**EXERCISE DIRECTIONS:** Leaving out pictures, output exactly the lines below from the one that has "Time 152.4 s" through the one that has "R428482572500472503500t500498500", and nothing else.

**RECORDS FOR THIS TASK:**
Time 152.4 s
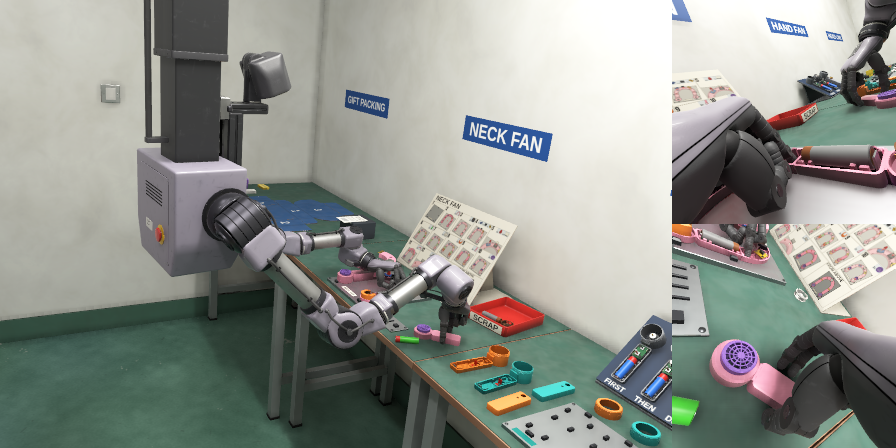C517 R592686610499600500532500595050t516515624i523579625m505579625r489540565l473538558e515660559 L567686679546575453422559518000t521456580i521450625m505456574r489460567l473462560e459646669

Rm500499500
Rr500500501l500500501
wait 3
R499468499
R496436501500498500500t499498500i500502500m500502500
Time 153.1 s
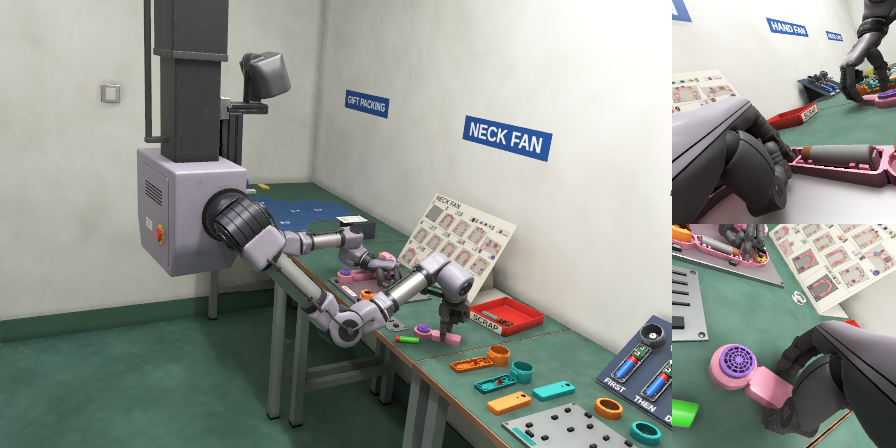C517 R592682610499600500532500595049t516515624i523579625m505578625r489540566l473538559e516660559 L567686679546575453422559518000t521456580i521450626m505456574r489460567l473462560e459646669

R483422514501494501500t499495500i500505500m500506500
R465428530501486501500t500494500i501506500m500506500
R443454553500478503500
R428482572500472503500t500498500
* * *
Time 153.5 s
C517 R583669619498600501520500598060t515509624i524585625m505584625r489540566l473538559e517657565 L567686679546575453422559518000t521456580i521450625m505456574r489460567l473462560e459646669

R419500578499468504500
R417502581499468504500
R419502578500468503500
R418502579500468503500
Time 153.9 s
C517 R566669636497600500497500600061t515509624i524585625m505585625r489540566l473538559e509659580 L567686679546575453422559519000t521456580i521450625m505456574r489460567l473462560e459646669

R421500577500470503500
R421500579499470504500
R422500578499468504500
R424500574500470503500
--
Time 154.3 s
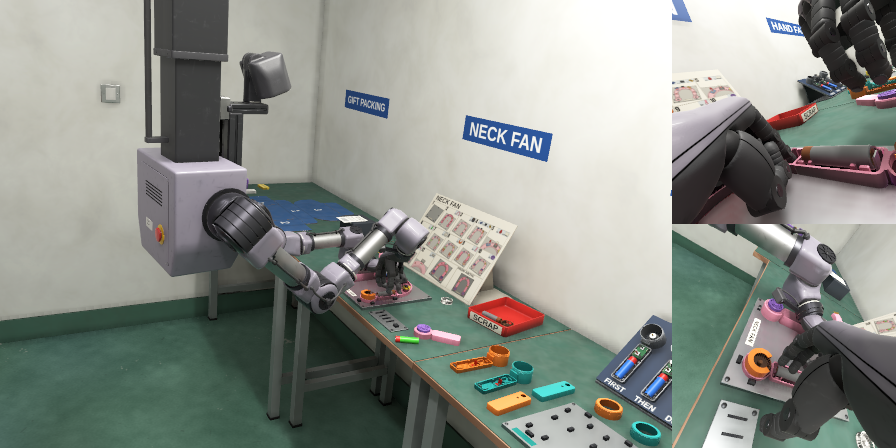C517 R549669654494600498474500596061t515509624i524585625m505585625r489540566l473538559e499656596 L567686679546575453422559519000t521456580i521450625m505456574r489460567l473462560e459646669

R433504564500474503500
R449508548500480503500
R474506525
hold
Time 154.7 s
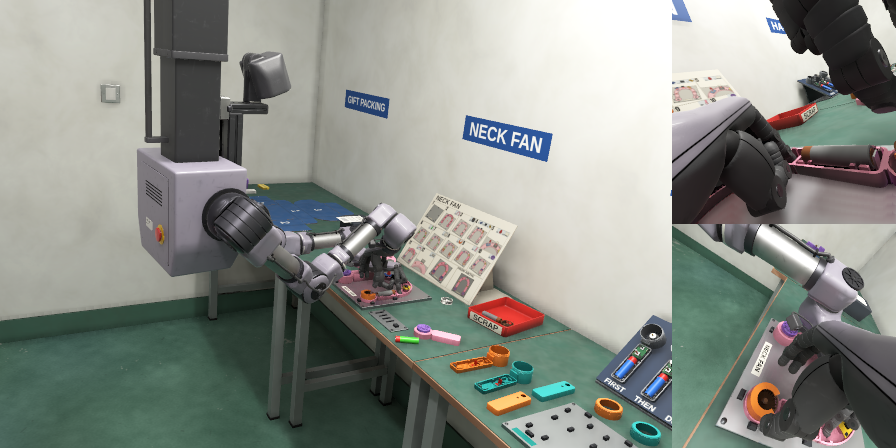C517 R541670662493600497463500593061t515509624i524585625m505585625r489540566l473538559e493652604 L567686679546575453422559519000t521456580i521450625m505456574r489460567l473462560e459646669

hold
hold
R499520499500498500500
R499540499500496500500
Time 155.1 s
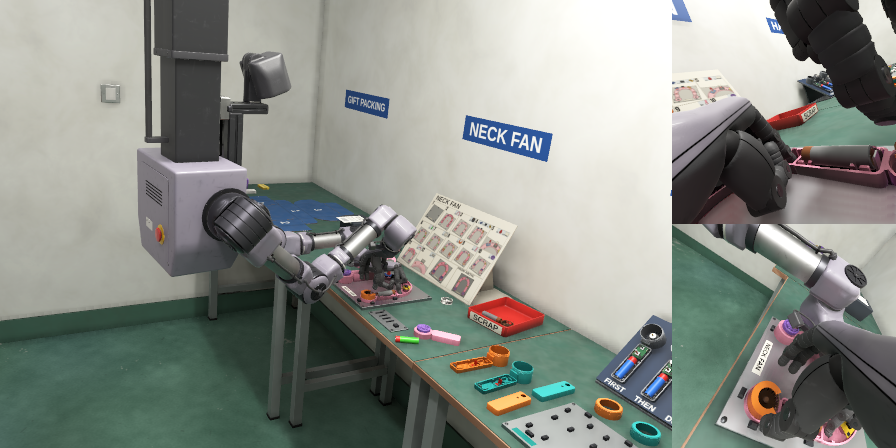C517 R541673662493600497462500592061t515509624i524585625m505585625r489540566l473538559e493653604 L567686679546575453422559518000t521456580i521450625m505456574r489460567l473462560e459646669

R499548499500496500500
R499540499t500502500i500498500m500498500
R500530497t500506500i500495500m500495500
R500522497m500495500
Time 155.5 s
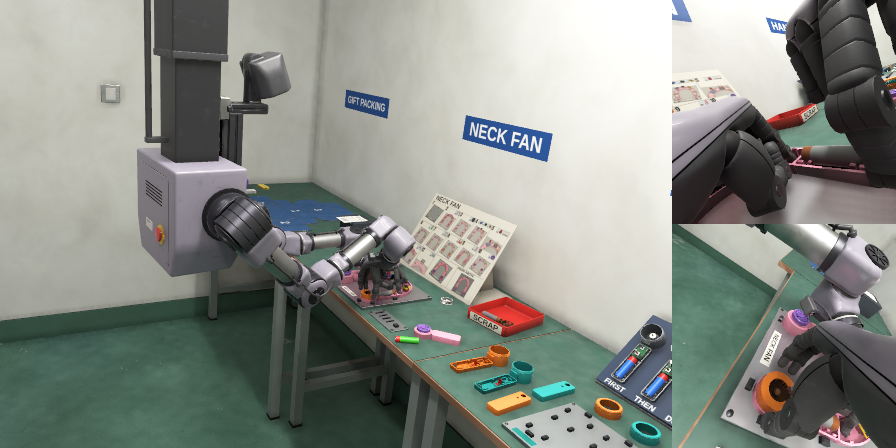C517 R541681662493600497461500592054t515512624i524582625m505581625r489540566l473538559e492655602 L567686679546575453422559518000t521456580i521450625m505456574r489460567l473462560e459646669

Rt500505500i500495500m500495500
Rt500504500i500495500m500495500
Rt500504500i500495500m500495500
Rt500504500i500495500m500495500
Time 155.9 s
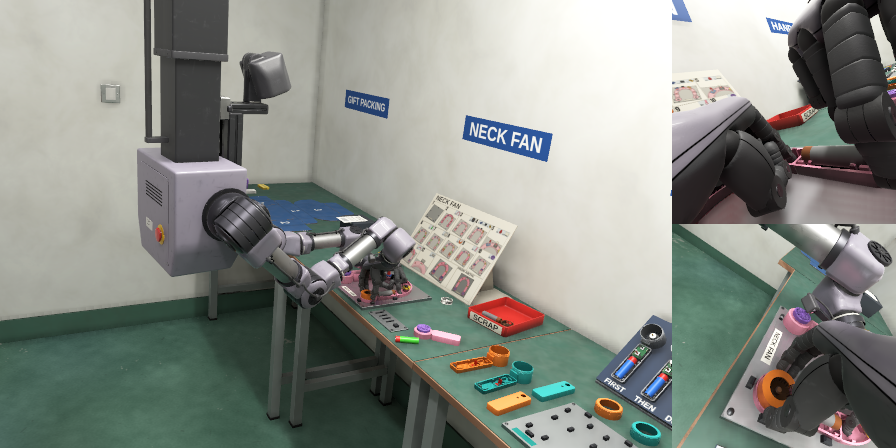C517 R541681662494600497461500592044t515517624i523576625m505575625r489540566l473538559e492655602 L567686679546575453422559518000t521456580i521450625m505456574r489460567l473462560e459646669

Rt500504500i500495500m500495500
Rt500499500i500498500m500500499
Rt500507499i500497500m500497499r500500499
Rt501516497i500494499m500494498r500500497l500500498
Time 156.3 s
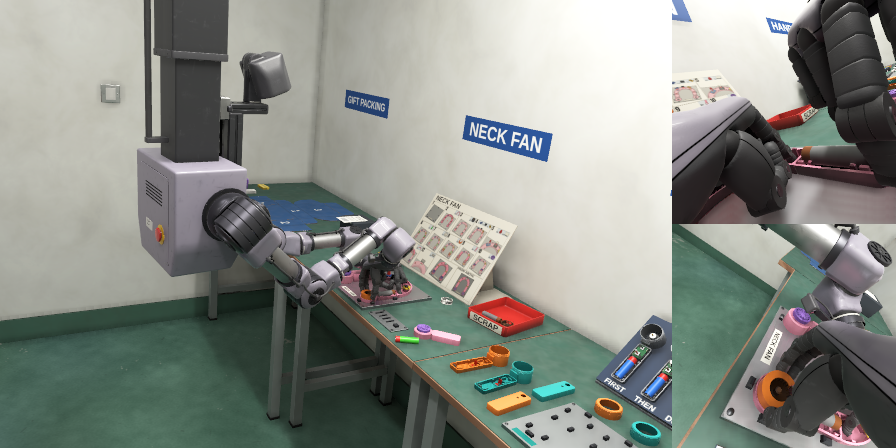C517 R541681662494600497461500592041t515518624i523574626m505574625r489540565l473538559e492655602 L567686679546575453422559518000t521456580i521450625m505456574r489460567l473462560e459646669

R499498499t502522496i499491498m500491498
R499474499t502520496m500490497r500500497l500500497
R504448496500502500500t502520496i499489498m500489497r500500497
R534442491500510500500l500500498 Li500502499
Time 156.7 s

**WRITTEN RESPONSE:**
Time 152.4 s
C517 R592686610499600500532500595050t516515624i523579625m505579625r489540565l473538558e515660559 L567686679546575453422559518000t521456580i521450625m505456574r489460567l473462560e459646669

Rm500499500
Rr500500501l500500501
wait 3
R499468499
R496436501500498500500t499498500i500502500m500502500
Time 153.1 s
C517 R592682610499600500532500595049t516515624i523579625m505578625r489540566l473538559e516660559 L567686679546575453422559518000t521456580i521450626m505456574r489460567l473462560e459646669

R483422514501494501500t499495500i500505500m500506500
R465428530501486501500t500494500i501506500m500506500
R443454553500478503500
R428482572500472503500t500498500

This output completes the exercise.